Xu's sunflowers have traveled to Dresden, another city rebuilt after World War II, and have stood in the snow in Kassel.
Xu says he wants to speak to the generation who grew up in Germany after the war, which is why he chose Dresden, Kassel and Koblenz for his exhibitions.
"My generation has experienced China's great changes: the 'cultural revolution' (1966-76), working in the countryside and reform and opening up. Our youth were once distorted, but we still grow with our country," says the 58-year-old.
Xu was born in 1955 in Fujian province. He worked in a factory at age 20 and later became a college student. He studied in Germany and returned to China to be an art professor.
His exhibition comprises works on canvas, paper and sculpture installations. All revolve around a single subject - sunflowers in a field.
Since 2003, Xu has focused on sunflowers which represent the collective memory of his generation. It was common to see them in Chinese drawings from the 1950s to 1970s.
Unlike Van Gogh's sunflowers, vibrant and flamboyant, Xu's sunflowers are wilted and crowded in large groups.
"My generation share a lot of memories. We sing the same songs, wear the same clothes and have the same experiences. They are the sunflowers I made."
Although his sunflowers are standing in the sunset, they once stood toward the sunrise, says Xu. "We're not young. But we once had our dreams. There is a kind of bitterness about my sunflowers, but not anguish," says the artist.
A decade ago, Xu visited a mansion in Austria. A sea of sunflowers on the mountain blossomed under the sunshine, vibrant and glowing. But he was not moved.
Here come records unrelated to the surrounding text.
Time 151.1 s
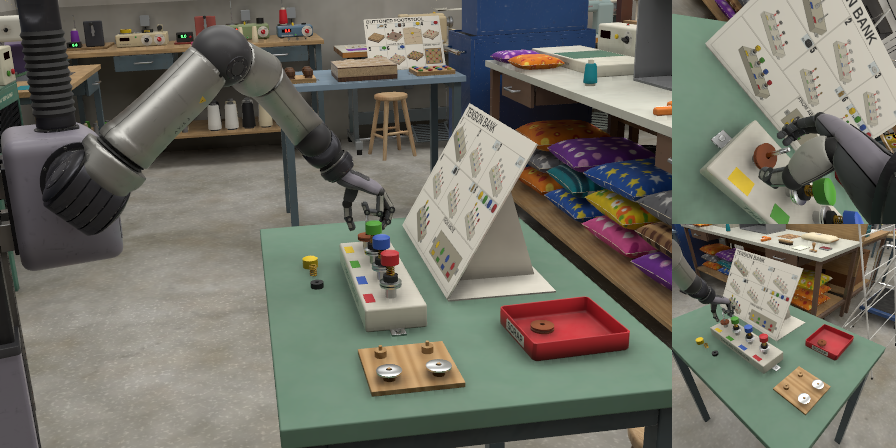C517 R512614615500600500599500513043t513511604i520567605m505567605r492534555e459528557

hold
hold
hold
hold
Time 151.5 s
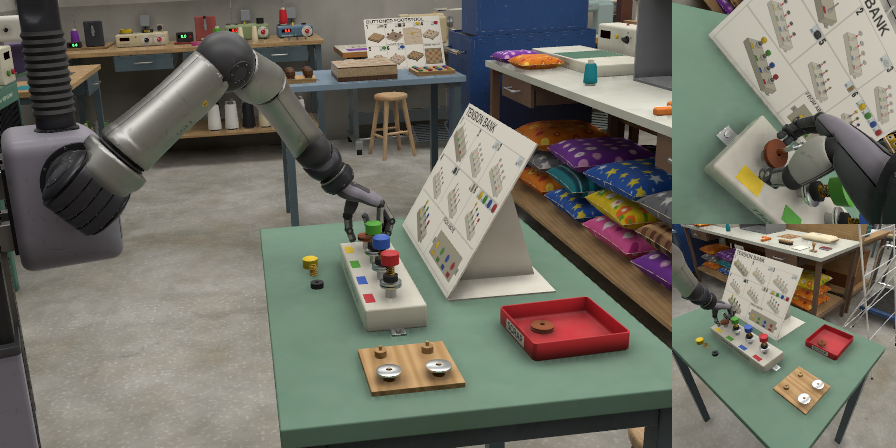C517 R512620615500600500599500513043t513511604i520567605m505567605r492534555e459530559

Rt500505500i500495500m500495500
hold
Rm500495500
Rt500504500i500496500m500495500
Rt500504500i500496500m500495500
Only when he went to Marmara in Turkey was he touched by a withered sunflower garden. Their leaves curled and drooped, they stood tall and strong against the sunset.
"They looked like old soldiers waiting for their last review. They reminded me of our fate," recalls Xu.
Xu says sunflowers have two sides: fervent and tough. He prefers the latter.
For his one-year retrospective exhibition in Germany, Xu spent half a year creating the 600 sunflower sculptures, and he included another 200 lotus blooms.
Xu says he tries to explore the topic of possibility of symbiosis - putting sunflowers living in soil and lotus in water together.
"It's like the art of West and East. We can communicate with each other through the language of arts," he says.
A group of German children visited the German Corner where Xu's show was located. They were excited and each of them drew a picture of sunflowers. Their teacher helped them turn their pictures into paper flowers and stuck them on a box, and a paper sunflower garden took shape.
"So exciting! That's what I want - to talk to them through art," says Xu. The exhibition runs until June 18.